Je garde néanmoins du positif de cette plongée au coeur de moi-même puisque c'est à ce moment là que j'ai décidé de faire plus attention moi, à mon alimentation, à mon corps. Probablement que j'avais juste besoin d'avoir l'impression que je contrôlais encore quelque chose dans ma vie. A défaut de maîtriser mes pensées...

Je brise cette carapace aujourd'hui, non sans douleur ou sans effort, mais parce que j'ai compris et suis désormais sûre que la responsable de ces pensées moribondes, c'était déjà et encore elle.

On en parle pas ou très peu mais les hormones contenues dans la pilule agissent sur le système limbique du cerveau. Comprenez qu'elle dérègle le cerveau émotionnel, celui qui régit les peurs et les angoisses.  Dans certains cas, les pensées noirs peuvent se transformer en un état dépressif grave voir suicidaire. 

Chacun réagit différemment, chaque être étant unique évidemment. Le but n'est certainement pas de diaboliser celle qui m'a accompagné fidèlement durant une décennie et qui a, ne l'oublions pas, contribué à la libération de la femme.

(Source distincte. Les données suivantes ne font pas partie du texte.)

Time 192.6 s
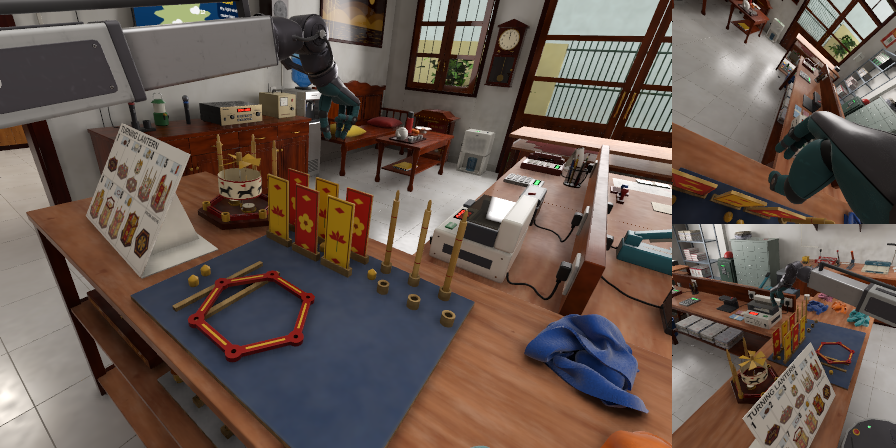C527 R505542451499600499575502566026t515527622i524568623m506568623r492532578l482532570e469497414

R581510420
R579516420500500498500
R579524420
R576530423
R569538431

J'ai, malgré tout, l'impression que ce symbole de la liberté est paradoxalement gentiment en train de nous étrangler. 

Parmi mon entourage proche, je connais plus d'une dizaine de jeunes femmes qui ont vécu des expériences négatives ou expérimenté des effets néfastes suite à une contraception hormonale. Les expériences montrent que la plupart du temps, c'est après un arrêt de pilule - pour une grossesse par exemple-  que les effets secondaires se renforcent. Que le corps dit stop. Définitivement.  

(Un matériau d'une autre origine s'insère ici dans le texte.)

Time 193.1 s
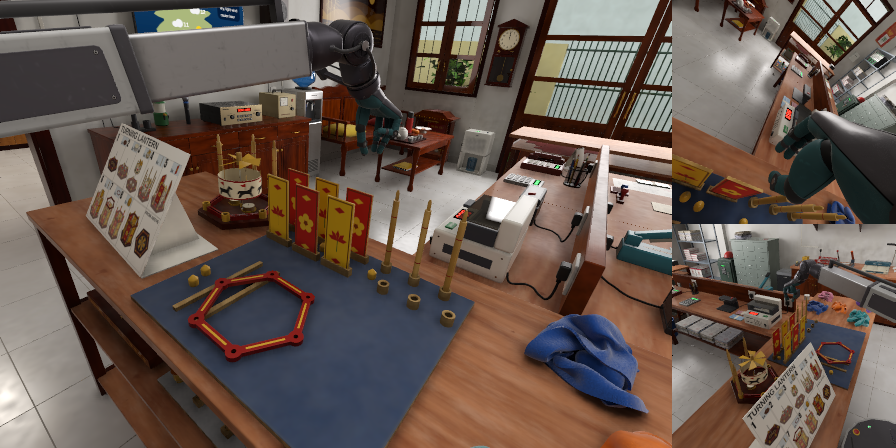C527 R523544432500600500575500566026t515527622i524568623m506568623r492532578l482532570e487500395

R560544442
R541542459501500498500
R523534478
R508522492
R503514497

A nouveau, je ne dis pas qu'elle doit finir dans toutes les poubelles. Tant mieux si elle convient bien à de nombreuses femmes. Mais pour les autres, ne croyez pas que vous êtes seules en mer. La pilule, c'est un sujet tabou dont on ne va pas forcément débattre, sauf lors de soirées Spritz entre copines et pourtant. On parle de notre santé, physique et mentale. On parle de notre corps. Donc, le sujet mérite l'intérêt de tous. Et j'ai pas dit toutes. 

Ingérer des hormones n'est pas un acte anodin. Savoir que certains gynécologues en distribuent comme des pastilles chocolatées à des ados de 12 ans pour lutter contre de l'acné et des douleurs menstruelles en faisant fi des effets secondaires me donne la chair de poules.

Soyons juste conscients de nos actes et des conséquences qui peuvent en découler. Et si vous avez l'ombre d'une appréhension à ce qu'elle fasse - encore- partie de vos vies. Rayez-la.

Je n'ai, pour ma part, jamais été aussi bien dans ma tête et dans mon corps depuis cette rupture.